Italian fashion is obscured by Pitti, a weak event compared to Men's Fashion Week, but that works. The event in those days interacts with Florence, with a total service to buyers, and key figures in the fashion system but that are unaccustomed to coming to Milan.

 

From the fashion perspective

It is useless to delude ourselves that fashion is to be done during fashion week. Virgil Abloh as the ultimate spiritual entity of fashion in 2019, built his success on Instagram, focusing on intelligent and original communication, and not on the value of the collections themselves. The Italian fashion week has become more a statement of a moment, a fair, whose grandeur is no longer justified even by the quality of the collections, wasted by the need for speed. Only the ability of illusion remains fashionable, but not enough to mask the inconsistency of the proposals.

In addition, there is a real fact, the shows cost a lot and the brands have started to wonder if it still makes sense to spend millions of euros for 15 minutes of performance, which no longer represent the main and most effective way to sell the collections. The last edition has confirmed that brands have preferred to organize parties and presentations, more engaging and less expensive, compared to set up shows. In the last season, the best proposal of the MFW was the project presented by Moncler, which physically intervened on the city, to restore the Raccordati warehouses also thanks to the patronage of the municipality. The project and the clothes of Pierpaolo Piccioli, Craig Green, Matthew Williams, and Hiroshi Fujiwara were opened to the public during the last day of Fashion Week, as an act of common good will and a chance to present themselves to an unselected audience. An interesting and engaging project, in its exceptional realization. 
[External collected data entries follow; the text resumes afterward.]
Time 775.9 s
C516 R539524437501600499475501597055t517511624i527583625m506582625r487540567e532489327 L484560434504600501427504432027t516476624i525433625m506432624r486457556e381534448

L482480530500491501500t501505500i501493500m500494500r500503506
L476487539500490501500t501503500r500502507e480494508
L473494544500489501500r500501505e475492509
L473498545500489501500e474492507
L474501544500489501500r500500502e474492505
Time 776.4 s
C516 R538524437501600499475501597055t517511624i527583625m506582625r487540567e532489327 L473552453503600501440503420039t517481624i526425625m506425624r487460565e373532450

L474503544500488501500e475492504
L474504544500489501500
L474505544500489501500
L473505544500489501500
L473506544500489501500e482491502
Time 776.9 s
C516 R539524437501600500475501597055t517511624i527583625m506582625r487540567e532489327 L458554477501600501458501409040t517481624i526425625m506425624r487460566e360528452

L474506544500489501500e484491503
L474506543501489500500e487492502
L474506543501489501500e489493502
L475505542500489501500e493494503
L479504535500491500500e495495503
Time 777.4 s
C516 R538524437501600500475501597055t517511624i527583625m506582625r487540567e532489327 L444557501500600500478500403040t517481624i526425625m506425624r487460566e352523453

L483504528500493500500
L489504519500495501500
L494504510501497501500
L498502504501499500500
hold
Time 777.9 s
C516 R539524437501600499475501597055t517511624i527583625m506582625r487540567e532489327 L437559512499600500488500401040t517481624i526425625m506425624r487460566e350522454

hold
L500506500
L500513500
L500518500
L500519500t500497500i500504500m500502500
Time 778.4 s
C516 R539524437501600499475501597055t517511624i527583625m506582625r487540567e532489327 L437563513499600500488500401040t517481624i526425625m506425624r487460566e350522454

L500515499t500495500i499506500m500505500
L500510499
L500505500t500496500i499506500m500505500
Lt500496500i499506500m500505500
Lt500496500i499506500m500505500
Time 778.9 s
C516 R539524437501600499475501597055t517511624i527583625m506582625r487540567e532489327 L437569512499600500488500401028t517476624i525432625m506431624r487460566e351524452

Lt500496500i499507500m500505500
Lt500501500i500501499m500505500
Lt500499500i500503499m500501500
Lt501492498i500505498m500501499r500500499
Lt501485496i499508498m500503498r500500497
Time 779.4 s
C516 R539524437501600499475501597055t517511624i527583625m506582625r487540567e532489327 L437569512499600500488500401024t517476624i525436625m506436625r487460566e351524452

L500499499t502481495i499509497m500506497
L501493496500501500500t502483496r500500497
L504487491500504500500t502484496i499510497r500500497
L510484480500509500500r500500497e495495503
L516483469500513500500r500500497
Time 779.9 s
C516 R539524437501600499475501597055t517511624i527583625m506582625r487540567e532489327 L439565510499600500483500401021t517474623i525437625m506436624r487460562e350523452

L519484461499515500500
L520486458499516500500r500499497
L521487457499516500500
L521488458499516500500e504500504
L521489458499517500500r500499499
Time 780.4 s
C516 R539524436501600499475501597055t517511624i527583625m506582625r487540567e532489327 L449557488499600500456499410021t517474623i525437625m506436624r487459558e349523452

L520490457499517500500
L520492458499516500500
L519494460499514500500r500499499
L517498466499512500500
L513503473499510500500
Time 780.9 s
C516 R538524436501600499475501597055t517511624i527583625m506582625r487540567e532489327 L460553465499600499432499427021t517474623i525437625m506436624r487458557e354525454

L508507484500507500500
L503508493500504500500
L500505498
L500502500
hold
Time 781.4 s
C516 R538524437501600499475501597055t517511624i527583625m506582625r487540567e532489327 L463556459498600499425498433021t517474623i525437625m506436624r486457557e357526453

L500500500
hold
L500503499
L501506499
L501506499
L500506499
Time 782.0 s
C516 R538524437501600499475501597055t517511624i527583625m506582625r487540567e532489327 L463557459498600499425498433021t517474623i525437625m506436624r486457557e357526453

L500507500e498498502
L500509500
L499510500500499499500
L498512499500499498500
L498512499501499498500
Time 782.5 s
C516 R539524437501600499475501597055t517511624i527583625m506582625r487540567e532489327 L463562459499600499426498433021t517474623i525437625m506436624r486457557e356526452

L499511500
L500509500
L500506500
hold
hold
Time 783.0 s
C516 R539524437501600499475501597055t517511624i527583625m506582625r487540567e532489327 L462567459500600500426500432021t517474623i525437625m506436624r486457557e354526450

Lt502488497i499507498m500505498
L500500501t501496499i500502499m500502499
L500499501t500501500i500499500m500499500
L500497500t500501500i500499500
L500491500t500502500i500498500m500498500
Reflecting on the role of fashion week, an article published in Vox attributed the decline to the birth of influencers. I think it is wrong and unwise to not admit that it is a normal evolution of the way of communicating, which is entrusted with the task of disseminating the images. This leads to questioning the concept of exclusivity and that of the unveiling, the first exclusive and primary mission of the magazines. Magazines have changed when the way of propagating the images has changed, and consequently the purchase of the garments, which has moved the editorial titles to the background, which no longer dictates the trends. The magazines have gone through different phases of evolution over the past two decades. From blogs, we moved to Facebook, which is based on community interaction to then move on to Instagram, for a quick, immediate and only visual fruition, made of images that travel with a rapidness that the written word can not sustain. Magazines have lost power, now in the hands of micro-influencers. In a discourse of both information and influence, a post by Diet Prada or a Kendall pic, compared to a Vogue editorial, has more power now. There is no more dream or expectation, concepts that belong to the DNA of fashion and that justify the quality of the craftsmanship, exploited by the need for immediacy.

Milan has its historical moment and the attention of big brands, it can raise the level of Italian fashion, which perhaps is presumptuously thought of as being healthy. Milan should take on the example of London, more informal and creative in its proposals. Milan does not seem free from constraints and ready to break away from a rigid court label. Milan fashion believes it is enough in itself, but narcissism and presumption are only pathologies.